Tamil children's literature poet (1922–1989)

Azha Valliappa or A. Valliyappa (7 November 1922 – 16 March 1989), popularly known as Kuzhandai Kavignar, was an Indian poet recognized for his contributions to children's literature in Tamil.

== Biography ==
Valliappa was born on 7 November 1922 in Rayavaram, Pudukkottai district (then part of Madras Presidency), to Alagappa Chettiar and Umaiyal Aachi. At the age of five, he was adopted. Valliappa attended S.K.T. Gandhi Primary School in Rayavaram and later studied at S.B.F. High School in Ramachandrapuram. Financial constraints prevented him from pursuing higher education.

In 1940, Valliappa began working as a cashier at the Sakthi newspaper in Madras. His first published story was Aalukku Paathi. In 1941, he left Sakthi to join Indian Bank, where he continued writing poetry and articles while fulfilling his professional responsibilities.

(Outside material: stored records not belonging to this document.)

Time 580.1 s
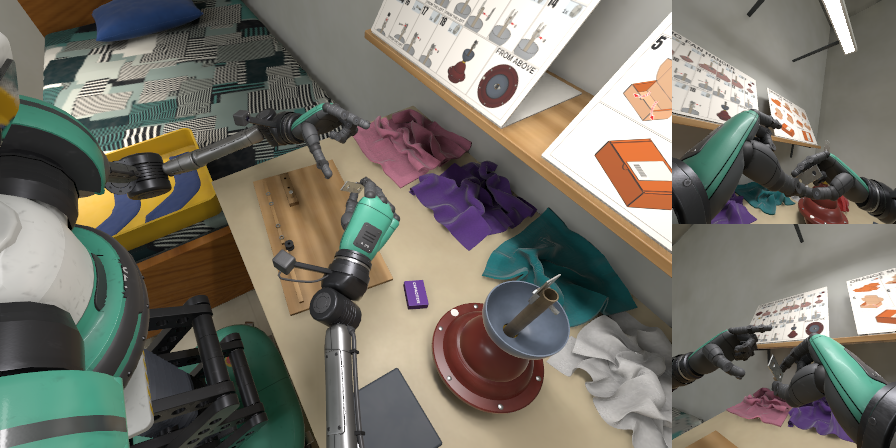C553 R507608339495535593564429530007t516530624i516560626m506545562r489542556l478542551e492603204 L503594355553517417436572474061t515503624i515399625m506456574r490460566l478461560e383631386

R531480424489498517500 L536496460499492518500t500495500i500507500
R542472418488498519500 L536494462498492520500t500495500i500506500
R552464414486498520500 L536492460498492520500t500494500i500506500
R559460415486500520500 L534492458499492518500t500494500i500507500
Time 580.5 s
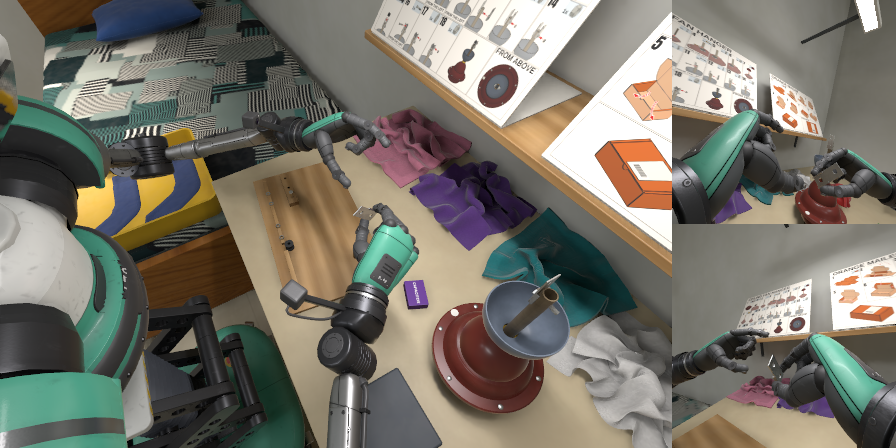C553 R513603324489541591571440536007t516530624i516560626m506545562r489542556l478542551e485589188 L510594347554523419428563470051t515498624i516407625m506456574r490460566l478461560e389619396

Valliappa's first book, Malarum Ullam, was published in 1944. A decade later, in 1954, this work won both State and National Awards. His book Nalla Nanban also received a State Award for children's literature. In 1970, his work Pattile Gandhi earned him the National Award. Additionally, his books Sinnanchiru Vayathil Periyar Vazhivil and Pillai Paruvathele were recognized with State Awards for their contributions to children's literature.

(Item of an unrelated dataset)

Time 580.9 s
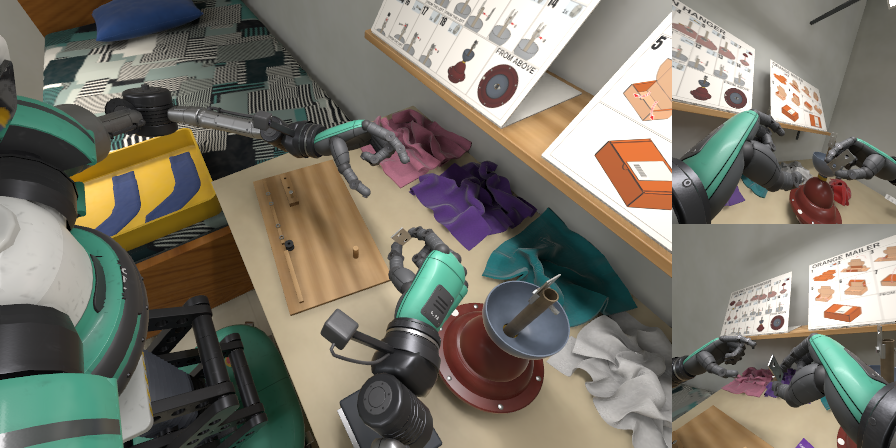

In April 1950, Valliappa established the Kuzhandai Ezhuthalar Sangam (Children's Writers’ Association) to promote reading habits among children and ensure the availability of reading material tailored for them. Notably, this association was formed nine months before the establishment of a Tamil writers’ association. He held various leadership roles within the organization, including secretary and president. From 1951 to 1954, he served as the editor of Pooncholai. Throughout his career, he edited publications such as Baalar Malar, Damaaram, and Sangu. He also edited Gokulam, a children's magazine, from 1983 to 1987.

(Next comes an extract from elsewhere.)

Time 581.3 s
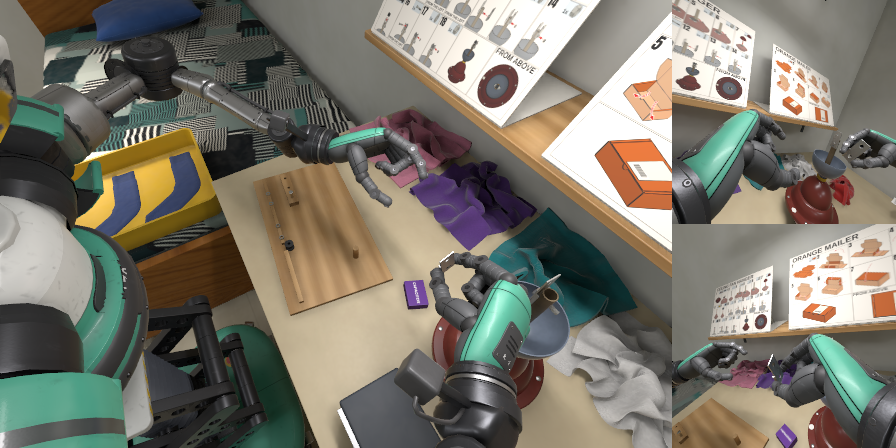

Madurai Kamaraj University honoured Valliappa with the title Tamil Peravai Semmal in 1982 and granted him life membership in its academic council. In the same year, a biography titled Children’s Poet Valliyappa by Dr. Poovannan was published.

== Death ==
Valliappa died on 16 March 1989. His birthday, 7 November, is celebrated annually as Children's Literature Day.